For Davies, New Labour tied the police down with rigid regulation – they ‘propelled, cajoled and bullied the police into the Macpherson world’. In order to press home the necessity of a more flexible method of policing communities, Davies presents us with a racial typology that harks back to the colonial era. But instead of overt biological types, he resorts to culture to explain behaviours and therefore necessary policing. Criminality is determined by foreign cultural mores and imported wholesale to all-too-liberal Britain. He studies the ‘black or Asian minorities [who] have their own distinctive, statistically significant, criminal profiles’: ‘I refer to ordinary crimes such as assault, knifings, theft, receiving, drugs, as well as to more exotic ones such as coerced marriage, “honour” killing, and terror’. Davies attempts to justify the disproportionate use of stop and search against black people, on the grounds that ‘Jamaica has the highest murder rate in the world’. This, according to the pamphlet, is understandable enough; one would hardly expect anything else from immigrants, ‘with few of them, legal or illegal or semi-legal, coming from parts of the world habituated to “policing by consent” by unarmed policemen and women.’ The suggestion in much of his writing is that BME communities need to be policed with a greater degree of force than other communities. The shackles of an anti-racist agenda have taken away that possibility, putting ‘indigenous’ Britons at risk.

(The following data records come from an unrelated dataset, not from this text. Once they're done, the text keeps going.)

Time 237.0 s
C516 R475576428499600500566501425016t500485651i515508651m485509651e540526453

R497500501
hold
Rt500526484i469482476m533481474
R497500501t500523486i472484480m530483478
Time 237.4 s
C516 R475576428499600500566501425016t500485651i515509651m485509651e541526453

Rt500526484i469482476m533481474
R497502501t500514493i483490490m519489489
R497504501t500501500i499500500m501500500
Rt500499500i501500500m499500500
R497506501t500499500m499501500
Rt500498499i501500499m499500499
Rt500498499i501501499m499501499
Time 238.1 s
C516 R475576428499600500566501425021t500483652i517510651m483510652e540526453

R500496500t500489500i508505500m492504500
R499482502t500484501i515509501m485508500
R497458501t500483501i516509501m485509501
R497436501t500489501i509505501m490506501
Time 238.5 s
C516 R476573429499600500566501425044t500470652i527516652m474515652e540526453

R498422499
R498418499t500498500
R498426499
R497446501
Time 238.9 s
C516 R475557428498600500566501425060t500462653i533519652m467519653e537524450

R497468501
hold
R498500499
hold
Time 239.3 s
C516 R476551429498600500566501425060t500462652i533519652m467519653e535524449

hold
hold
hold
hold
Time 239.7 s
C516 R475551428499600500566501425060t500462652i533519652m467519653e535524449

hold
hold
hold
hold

This argument rests on Davies’ assertion that certain races are culturally more predisposed to certain crimes. So, to back up his claims that black youths need to be policed more robustly, he presents us with ‘statistics’: over half of knife crime perpetrators are black, while ‘most victims in reported knife crimes [are] white’. Davies, with academic rigour, found these statistics, originally from a ‘confidential’ source at Scotland Yard, in the Daily Mail (which has been successfully ruled against by the Press Complaints Comission for inaccurate and distorted reporting three times more often than any other national newspaper).
While Davies insists that Macpherson tied one arm behind each police officer’s back, the reality is that the police force prospered under New Labour. With more police officers, more funding and more powers, the prison population of England and Wales almost doubled between 1993 and 2010, from 44,500 to 85,000, hardly the work of timid, manacled police force, bogged down in box-checking and form-filling post-Macpherson. He advocates a more flexible police force, and applauds Theresa May’s proposals for reform as the end of the era of state interference, quoting police sources that welcome her plans as the end of ‘endless navel gazing’. In June 2010, May announced that police were to be freed from ‘top-down’ central control, adding that although some officers may ‘like the comfort of knowing they have ticked boxes … targets hinder the fight against crime’.
Davies wants both a strengthened police force and a more ‘flexible’ one, and he looks to May to provide it. The irony is that in May’s vernacular, flexibility is a euphemism for a 20 per cent funding cut, which, of course, the police don’t like. Davies’ version of flexibility is freedom from procedures of accountability (so many manacles), so as to police BME communities more firmly. The reality is that despite these supposedly hampering accountability procedures, Black people are still subject to stop and search at seven times the rate of white people, while Asians are made to suffer it at double the rate. For Davies though, even the thin veneer of accountable policing is a compromise.
The Institute of Race Relations is precluded from expressing a corporate view: any opinions expressed are therefore those of the authors.